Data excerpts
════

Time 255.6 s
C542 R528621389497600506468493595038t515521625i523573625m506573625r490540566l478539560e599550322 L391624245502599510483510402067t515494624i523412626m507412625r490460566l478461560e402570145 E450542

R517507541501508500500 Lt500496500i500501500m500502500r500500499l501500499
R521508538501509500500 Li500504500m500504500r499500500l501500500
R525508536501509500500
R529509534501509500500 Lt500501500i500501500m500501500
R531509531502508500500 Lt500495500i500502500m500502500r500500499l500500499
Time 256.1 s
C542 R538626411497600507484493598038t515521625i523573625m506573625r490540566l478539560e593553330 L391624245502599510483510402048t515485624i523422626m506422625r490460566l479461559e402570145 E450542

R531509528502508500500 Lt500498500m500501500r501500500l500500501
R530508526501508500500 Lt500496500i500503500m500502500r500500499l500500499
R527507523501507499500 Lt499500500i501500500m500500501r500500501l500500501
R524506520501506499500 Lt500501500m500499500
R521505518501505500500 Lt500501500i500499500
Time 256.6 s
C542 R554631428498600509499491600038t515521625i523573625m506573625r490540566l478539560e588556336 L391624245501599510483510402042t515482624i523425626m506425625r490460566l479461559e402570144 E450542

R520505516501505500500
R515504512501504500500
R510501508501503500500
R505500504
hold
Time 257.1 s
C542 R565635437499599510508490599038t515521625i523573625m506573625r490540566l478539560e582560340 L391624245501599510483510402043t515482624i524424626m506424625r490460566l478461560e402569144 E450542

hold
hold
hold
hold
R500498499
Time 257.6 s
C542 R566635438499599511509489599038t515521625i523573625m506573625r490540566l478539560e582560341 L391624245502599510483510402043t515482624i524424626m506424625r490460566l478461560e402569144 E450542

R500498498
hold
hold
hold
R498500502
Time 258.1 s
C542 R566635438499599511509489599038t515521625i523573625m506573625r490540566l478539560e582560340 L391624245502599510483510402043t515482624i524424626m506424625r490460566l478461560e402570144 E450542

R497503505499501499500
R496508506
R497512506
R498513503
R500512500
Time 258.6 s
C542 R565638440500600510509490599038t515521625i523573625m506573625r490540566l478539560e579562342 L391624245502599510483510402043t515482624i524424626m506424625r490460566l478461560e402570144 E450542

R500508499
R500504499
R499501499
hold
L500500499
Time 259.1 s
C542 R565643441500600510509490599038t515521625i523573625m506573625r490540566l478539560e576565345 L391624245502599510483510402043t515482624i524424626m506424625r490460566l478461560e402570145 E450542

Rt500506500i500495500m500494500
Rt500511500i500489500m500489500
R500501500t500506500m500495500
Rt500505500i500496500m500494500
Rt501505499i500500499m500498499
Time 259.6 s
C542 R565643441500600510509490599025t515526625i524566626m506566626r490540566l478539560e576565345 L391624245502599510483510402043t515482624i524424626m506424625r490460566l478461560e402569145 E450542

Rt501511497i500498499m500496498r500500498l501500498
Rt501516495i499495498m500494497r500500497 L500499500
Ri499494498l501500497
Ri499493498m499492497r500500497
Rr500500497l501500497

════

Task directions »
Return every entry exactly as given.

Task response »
Time 255.6 s
C542 R528621389497600506468493595038t515521625i523573625m506573625r490540566l478539560e599550322 L391624245502599510483510402067t515494624i523412626m507412625r490460566l478461560e402570145 E450542

R517507541501508500500 Lt500496500i500501500m500502500r500500499l501500499
R521508538501509500500 Li500504500m500504500r499500500l501500500
R525508536501509500500
R529509534501509500500 Lt500501500i500501500m500501500
R531509531502508500500 Lt500495500i500502500m500502500r500500499l500500499
Time 256.1 s
C542 R538626411497600507484493598038t515521625i523573625m506573625r490540566l478539560e593553330 L391624245502599510483510402048t515485624i523422626m506422625r490460566l479461559e402570145 E450542

R531509528502508500500 Lt500498500m500501500r501500500l500500501
R530508526501508500500 Lt500496500i500503500m500502500r500500499l500500499
R527507523501507499500 Lt499500500i501500500m500500501r500500501l500500501
R524506520501506499500 Lt500501500m500499500
R521505518501505500500 Lt500501500i500499500
Time 256.6 s
C542 R554631428498600509499491600038t515521625i523573625m506573625r490540566l478539560e588556336 L391624245501599510483510402042t515482624i523425626m506425625r490460566l479461559e402570144 E450542

R520505516501505500500
R515504512501504500500
R510501508501503500500
R505500504
hold
Time 257.1 s
C542 R565635437499599510508490599038t515521625i523573625m506573625r490540566l478539560e582560340 L391624245501599510483510402043t515482624i524424626m506424625r490460566l478461560e402569144 E450542

hold
hold
hold
hold
R500498499
Time 257.6 s
C542 R566635438499599511509489599038t515521625i523573625m506573625r490540566l478539560e582560341 L391624245502599510483510402043t515482624i524424626m506424625r490460566l478461560e402569144 E450542

R500498498
hold
hold
hold
R498500502
Time 258.1 s
C542 R566635438499599511509489599038t515521625i523573625m506573625r490540566l478539560e582560340 L391624245502599510483510402043t515482624i524424626m506424625r490460566l478461560e402570144 E450542

R497503505499501499500
R496508506
R497512506
R498513503
R500512500
Time 258.6 s
C542 R565638440500600510509490599038t515521625i523573625m506573625r490540566l478539560e579562342 L391624245502599510483510402043t515482624i524424626m506424625r490460566l478461560e402570144 E450542

R500508499
R500504499
R499501499
hold
L500500499
Time 259.1 s
C542 R565643441500600510509490599038t515521625i523573625m506573625r490540566l478539560e576565345 L391624245502599510483510402043t515482624i524424626m506424625r490460566l478461560e402570145 E450542

Rt500506500i500495500m500494500
Rt500511500i500489500m500489500
R500501500t500506500m500495500
Rt500505500i500496500m500494500
Rt501505499i500500499m500498499
Time 259.6 s
C542 R565643441500600510509490599025t515526625i524566626m506566626r490540566l478539560e576565345 L391624245502599510483510402043t515482624i524424626m506424625r490460566l478461560e402569145 E450542

Rt501511497i500498499m500496498r500500498l501500498
Rt501516495i499495498m500494497r500500497 L500499500
Ri499494498l501500497
Ri499493498m499492497r500500497
Rr500500497l501500497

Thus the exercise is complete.